Volume 398, 1 December 2021, 139338
Electrochimica Acta

Nanostructured Co3O4 electrocatalyst for OER: The role of organic polyelectrolytes as soft templates

https://doi.org/10.1016/j.electacta.2021.139338Get rights and content

Abstract

Designing an efficient electrocatalyst for the oxygen evolution reaction (OER) in alkaline media is highly needed but very challenging task. Herein, we used organic polyelectrolytes such as (carboxymethyl cellulose) CMC and polyacrylamide polymers for the growth of Co3O4 nanostructures by aqueous chemical growth method.
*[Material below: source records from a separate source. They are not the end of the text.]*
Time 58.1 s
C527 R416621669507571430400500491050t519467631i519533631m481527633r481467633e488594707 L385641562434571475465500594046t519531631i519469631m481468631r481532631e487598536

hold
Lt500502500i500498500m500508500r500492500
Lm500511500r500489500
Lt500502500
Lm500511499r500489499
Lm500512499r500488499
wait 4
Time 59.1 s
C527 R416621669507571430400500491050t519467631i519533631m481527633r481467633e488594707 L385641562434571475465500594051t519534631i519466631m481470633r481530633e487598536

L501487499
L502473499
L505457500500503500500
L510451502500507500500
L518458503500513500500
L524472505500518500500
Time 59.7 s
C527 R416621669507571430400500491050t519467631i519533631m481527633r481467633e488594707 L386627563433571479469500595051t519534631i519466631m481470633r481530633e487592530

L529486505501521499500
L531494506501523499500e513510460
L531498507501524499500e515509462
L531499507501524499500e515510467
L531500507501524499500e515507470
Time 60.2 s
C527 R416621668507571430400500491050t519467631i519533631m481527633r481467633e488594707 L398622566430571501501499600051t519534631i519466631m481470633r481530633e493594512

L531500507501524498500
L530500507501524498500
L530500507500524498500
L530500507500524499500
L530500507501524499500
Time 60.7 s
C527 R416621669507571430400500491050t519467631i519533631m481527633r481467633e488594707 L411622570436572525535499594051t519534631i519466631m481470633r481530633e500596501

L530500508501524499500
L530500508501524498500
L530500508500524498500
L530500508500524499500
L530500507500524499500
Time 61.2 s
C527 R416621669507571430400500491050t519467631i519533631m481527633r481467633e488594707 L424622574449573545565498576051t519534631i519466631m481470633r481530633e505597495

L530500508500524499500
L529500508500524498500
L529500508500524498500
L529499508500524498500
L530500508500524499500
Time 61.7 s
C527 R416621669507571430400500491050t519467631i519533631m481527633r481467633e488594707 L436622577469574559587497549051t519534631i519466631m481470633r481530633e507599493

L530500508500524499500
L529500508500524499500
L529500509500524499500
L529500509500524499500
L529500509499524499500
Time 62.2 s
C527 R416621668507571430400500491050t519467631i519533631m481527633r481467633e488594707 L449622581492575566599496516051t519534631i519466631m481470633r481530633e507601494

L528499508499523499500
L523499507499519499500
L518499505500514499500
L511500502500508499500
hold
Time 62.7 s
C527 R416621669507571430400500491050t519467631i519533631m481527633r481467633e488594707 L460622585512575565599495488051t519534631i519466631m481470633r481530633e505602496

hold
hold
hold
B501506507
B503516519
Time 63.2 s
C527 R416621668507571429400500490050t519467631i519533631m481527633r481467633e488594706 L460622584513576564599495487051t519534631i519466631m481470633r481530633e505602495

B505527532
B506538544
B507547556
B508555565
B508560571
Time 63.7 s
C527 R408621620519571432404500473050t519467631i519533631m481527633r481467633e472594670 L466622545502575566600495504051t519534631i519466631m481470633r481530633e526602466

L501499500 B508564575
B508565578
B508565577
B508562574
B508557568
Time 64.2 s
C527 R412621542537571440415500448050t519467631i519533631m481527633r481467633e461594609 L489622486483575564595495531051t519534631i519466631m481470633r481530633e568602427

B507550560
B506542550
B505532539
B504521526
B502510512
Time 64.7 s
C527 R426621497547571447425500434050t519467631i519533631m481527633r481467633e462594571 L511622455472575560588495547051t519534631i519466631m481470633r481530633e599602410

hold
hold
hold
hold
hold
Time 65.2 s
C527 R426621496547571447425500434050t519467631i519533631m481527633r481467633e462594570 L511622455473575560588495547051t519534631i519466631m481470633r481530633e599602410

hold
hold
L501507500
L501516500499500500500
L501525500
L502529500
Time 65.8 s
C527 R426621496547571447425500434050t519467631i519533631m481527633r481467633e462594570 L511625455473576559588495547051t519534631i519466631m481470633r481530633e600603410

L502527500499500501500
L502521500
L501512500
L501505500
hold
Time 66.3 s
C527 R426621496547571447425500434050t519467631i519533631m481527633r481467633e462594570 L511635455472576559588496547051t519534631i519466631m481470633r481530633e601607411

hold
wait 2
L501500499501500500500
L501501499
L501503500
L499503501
The morphology and composition studies were performed on scanning electron microscopy (SEM), energy dispersive X-ray (EDX), powder X-ray diffraction (XRD), X-ray photoelectron spectroscopy (XPS) and high-resolution transmission electron microscopy (HRTEM) techniques. The structural properties and the surface chemistry of the Co3O4 electrocatalysts were correlated to the OER performance, and the enhancement mechanism with respect to pristine Co3O4 was observed to be specifically related to the polyelectrolyte templating role.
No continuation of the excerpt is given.